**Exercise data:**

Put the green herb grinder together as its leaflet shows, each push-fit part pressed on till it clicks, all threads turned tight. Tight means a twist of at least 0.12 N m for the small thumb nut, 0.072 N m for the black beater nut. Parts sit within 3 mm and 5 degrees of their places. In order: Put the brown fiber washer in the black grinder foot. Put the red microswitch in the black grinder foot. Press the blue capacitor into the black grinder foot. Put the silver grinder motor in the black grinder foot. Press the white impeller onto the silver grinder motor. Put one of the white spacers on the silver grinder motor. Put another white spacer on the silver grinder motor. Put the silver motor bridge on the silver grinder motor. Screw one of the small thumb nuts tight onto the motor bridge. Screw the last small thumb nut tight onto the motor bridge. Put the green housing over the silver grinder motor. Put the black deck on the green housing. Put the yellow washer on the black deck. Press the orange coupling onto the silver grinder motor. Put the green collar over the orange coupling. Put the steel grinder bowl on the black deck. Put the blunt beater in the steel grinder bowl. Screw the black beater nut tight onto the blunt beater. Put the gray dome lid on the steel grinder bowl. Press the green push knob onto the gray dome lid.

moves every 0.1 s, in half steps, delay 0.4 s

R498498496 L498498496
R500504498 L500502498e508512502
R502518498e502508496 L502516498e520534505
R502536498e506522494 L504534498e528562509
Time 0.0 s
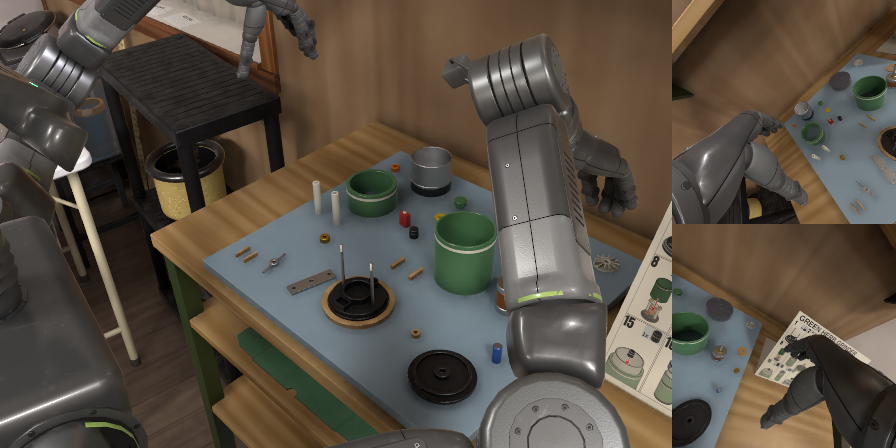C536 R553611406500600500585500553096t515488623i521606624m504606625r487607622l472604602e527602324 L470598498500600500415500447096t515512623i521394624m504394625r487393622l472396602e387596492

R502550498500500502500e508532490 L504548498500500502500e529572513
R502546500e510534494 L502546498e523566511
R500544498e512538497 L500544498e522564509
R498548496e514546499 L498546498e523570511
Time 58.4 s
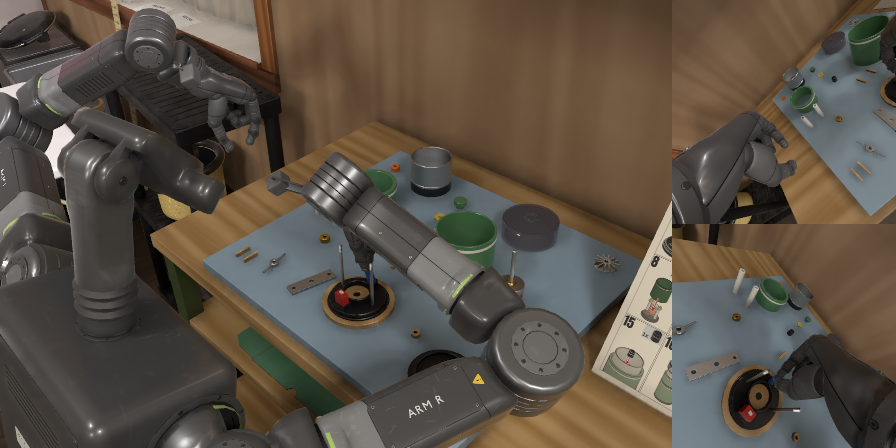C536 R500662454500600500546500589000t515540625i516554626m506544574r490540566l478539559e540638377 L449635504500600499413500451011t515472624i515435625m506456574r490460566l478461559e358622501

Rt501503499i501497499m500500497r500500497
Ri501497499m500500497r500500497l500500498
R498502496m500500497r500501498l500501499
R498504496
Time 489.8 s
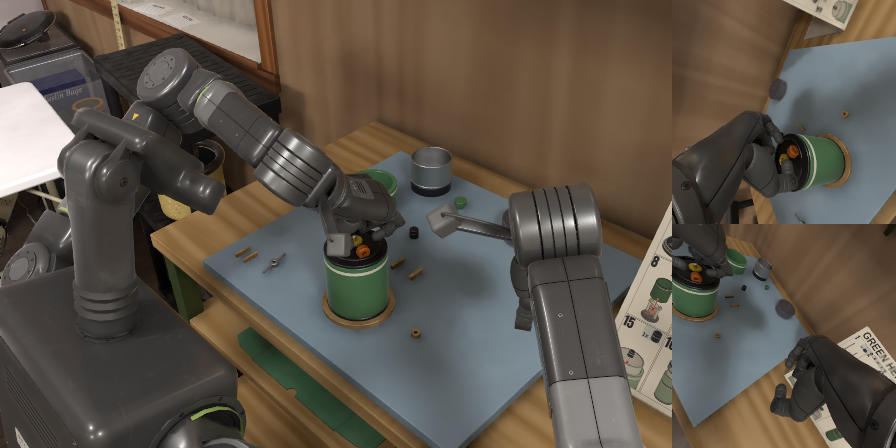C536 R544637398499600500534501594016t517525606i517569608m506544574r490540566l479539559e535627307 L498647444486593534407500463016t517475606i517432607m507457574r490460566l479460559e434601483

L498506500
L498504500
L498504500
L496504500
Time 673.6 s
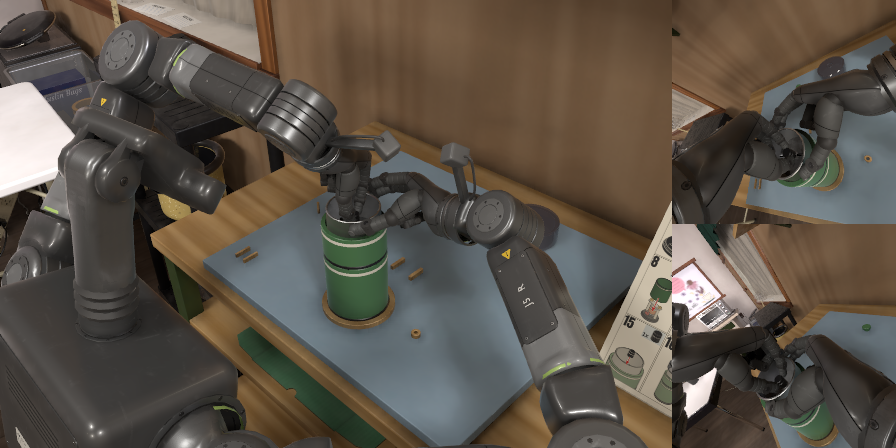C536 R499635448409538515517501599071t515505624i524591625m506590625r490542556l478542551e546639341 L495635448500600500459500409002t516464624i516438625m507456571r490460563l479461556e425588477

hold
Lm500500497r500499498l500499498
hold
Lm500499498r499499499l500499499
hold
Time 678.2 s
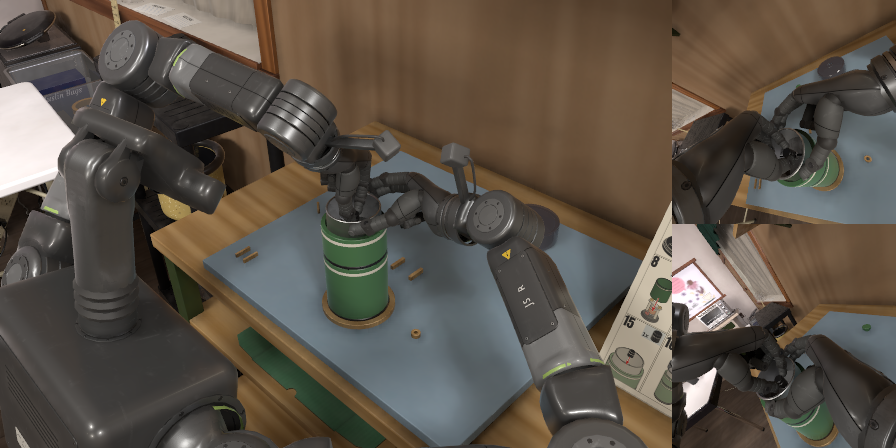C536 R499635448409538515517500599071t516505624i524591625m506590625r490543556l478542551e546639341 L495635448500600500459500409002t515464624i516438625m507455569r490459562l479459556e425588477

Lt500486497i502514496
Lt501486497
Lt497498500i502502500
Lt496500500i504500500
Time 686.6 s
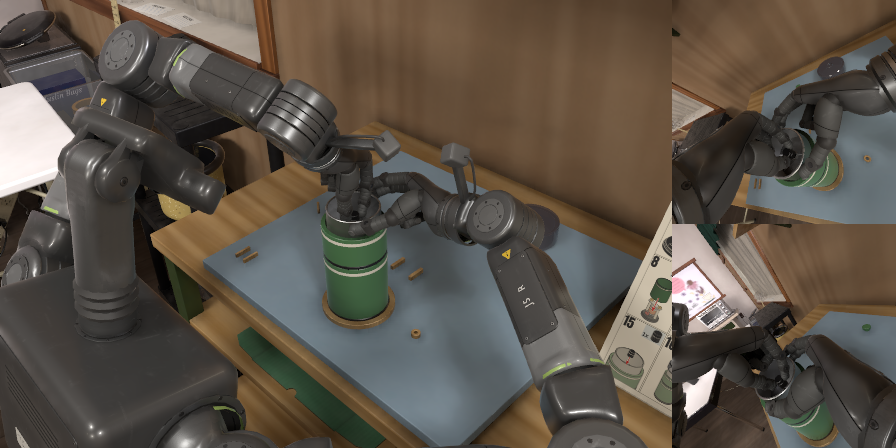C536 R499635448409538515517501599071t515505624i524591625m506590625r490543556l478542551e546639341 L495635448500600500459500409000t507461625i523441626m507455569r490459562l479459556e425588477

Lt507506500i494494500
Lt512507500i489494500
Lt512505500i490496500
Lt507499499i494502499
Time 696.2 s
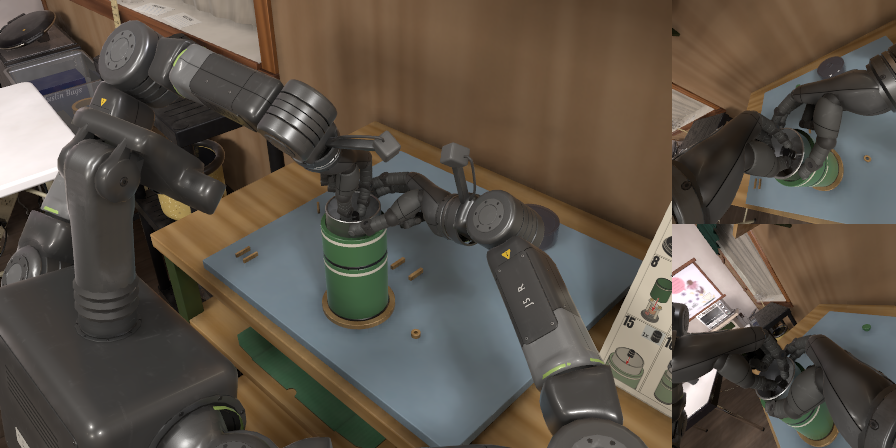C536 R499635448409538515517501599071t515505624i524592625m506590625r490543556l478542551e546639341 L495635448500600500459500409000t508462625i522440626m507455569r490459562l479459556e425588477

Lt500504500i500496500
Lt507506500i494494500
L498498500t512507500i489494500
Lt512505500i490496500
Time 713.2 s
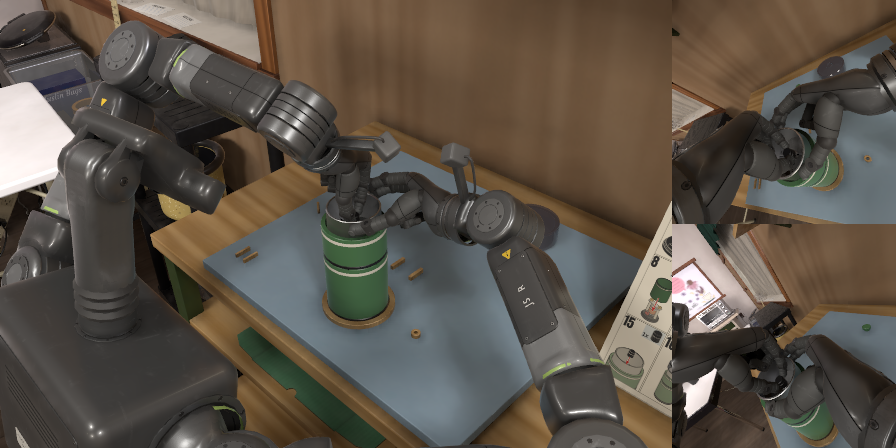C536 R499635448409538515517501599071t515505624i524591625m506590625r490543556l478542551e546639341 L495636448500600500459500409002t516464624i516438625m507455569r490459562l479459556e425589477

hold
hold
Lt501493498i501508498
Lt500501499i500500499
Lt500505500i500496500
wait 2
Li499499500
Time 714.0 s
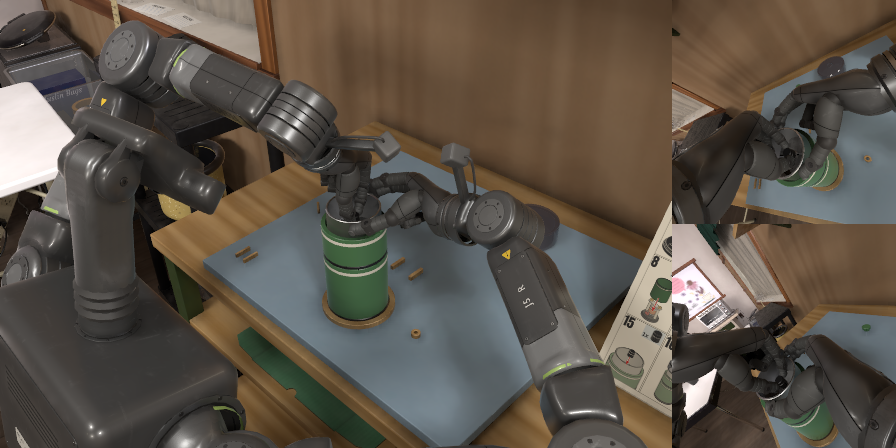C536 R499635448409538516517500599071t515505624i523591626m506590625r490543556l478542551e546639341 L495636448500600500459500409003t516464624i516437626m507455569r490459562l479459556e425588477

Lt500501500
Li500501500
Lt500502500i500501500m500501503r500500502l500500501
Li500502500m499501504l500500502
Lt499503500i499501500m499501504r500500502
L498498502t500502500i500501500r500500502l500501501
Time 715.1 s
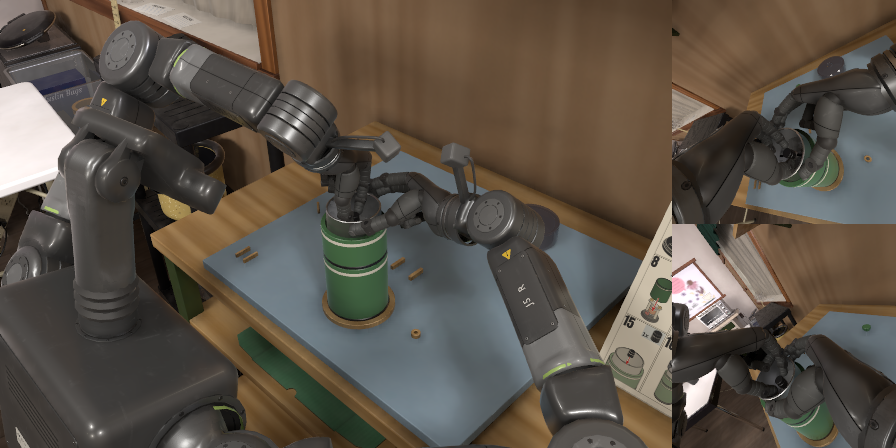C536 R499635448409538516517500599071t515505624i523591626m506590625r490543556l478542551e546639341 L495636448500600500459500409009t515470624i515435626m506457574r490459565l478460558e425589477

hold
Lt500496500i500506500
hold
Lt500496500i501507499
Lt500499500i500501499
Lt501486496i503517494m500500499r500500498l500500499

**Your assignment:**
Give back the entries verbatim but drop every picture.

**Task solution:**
Put the green herb grinder together as its leaflet shows, each push-fit part pressed on till it clicks, all threads turned tight. Tight means a twist of at least 0.12 N m for the small thumb nut, 0.072 N m for the black beater nut. Parts sit within 3 mm and 5 degrees of their places. In order: Put the brown fiber washer in the black grinder foot. Put the red microswitch in the black grinder foot. Press the blue capacitor into the black grinder foot. Put the silver grinder motor in the black grinder foot. Press the white impeller onto the silver grinder motor. Put one of the white spacers on the silver grinder motor. Put another white spacer on the silver grinder motor. Put the silver motor bridge on the silver grinder motor. Screw one of the small thumb nuts tight onto the motor bridge. Screw the last small thumb nut tight onto the motor bridge. Put the green housing over the silver grinder motor. Put the black deck on the green housing. Put the yellow washer on the black deck. Press the orange coupling onto the silver grinder motor. Put the green collar over the orange coupling. Put the steel grinder bowl on the black deck. Put the blunt beater in the steel grinder bowl. Screw the black beater nut tight onto the blunt beater. Put the gray dome lid on the steel grinder bowl. Press the green push knob onto the gray dome lid.

moves every 0.1 s, in half steps, delay 0.4 s

R498498496 L498498496
R500504498 L500502498e508512502
R502518498e502508496 L502516498e520534505
R502536498e506522494 L504534498e528562509
Time 0.0 s
C536 R553611406500600500585500553096t515488623i521606624m504606625r487607622l472604602e527602324 L470598498500600500415500447096t515512623i521394624m504394625r487393622l472396602e387596492

R502550498500500502500e508532490 L504548498500500502500e529572513
R502546500e510534494 L502546498e523566511
R500544498e512538497 L500544498e522564509
R498548496e514546499 L498546498e523570511
Time 58.4 s
C536 R500662454500600500546500589000t515540625i516554626m506544574r490540566l478539559e540638377 L449635504500600499413500451011t515472624i515435625m506456574r490460566l478461559e358622501

Rt501503499i501497499m500500497r500500497
Ri501497499m500500497r500500497l500500498
R498502496m500500497r500501498l500501499
R498504496
Time 489.8 s
C536 R544637398499600500534501594016t517525606i517569608m506544574r490540566l479539559e535627307 L498647444486593534407500463016t517475606i517432607m507457574r490460566l479460559e434601483

L498506500
L498504500
L498504500
L496504500
Time 673.6 s
C536 R499635448409538515517501599071t515505624i524591625m506590625r490542556l478542551e546639341 L495635448500600500459500409002t516464624i516438625m507456571r490460563l479461556e425588477

hold
Lm500500497r500499498l500499498
hold
Lm500499498r499499499l500499499
hold
Time 678.2 s
C536 R499635448409538515517500599071t516505624i524591625m506590625r490543556l478542551e546639341 L495635448500600500459500409002t515464624i516438625m507455569r490459562l479459556e425588477

Lt500486497i502514496
Lt501486497
Lt497498500i502502500
Lt496500500i504500500
Time 686.6 s
C536 R499635448409538515517501599071t515505624i524591625m506590625r490543556l478542551e546639341 L495635448500600500459500409000t507461625i523441626m507455569r490459562l479459556e425588477

Lt507506500i494494500
Lt512507500i489494500
Lt512505500i490496500
Lt507499499i494502499
Time 696.2 s
C536 R499635448409538515517501599071t515505624i524592625m506590625r490543556l478542551e546639341 L495635448500600500459500409000t508462625i522440626m507455569r490459562l479459556e425588477

Lt500504500i500496500
Lt507506500i494494500
L498498500t512507500i489494500
Lt512505500i490496500
Time 713.2 s
C536 R499635448409538515517501599071t515505624i524591625m506590625r490543556l478542551e546639341 L495636448500600500459500409002t516464624i516438625m507455569r490459562l479459556e425589477

hold
hold
Lt501493498i501508498
Lt500501499i500500499
Lt500505500i500496500
wait 2
Li499499500
Time 714.0 s
C536 R499635448409538516517500599071t515505624i523591626m506590625r490543556l478542551e546639341 L495636448500600500459500409003t516464624i516437626m507455569r490459562l479459556e425588477

Lt500501500
Li500501500
Lt500502500i500501500m500501503r500500502l500500501
Li500502500m499501504l500500502
Lt499503500i499501500m499501504r500500502
L498498502t500502500i500501500r500500502l500501501
Time 715.1 s
C536 R499635448409538516517500599071t515505624i523591626m506590625r490543556l478542551e546639341 L495636448500600500459500409009t515470624i515435626m506457574r490459565l478460558e425589477

hold
Lt500496500i500506500
hold
Lt500496500i501507499
Lt500499500i500501499
Lt501486496i503517494m500500499r500500498l500500499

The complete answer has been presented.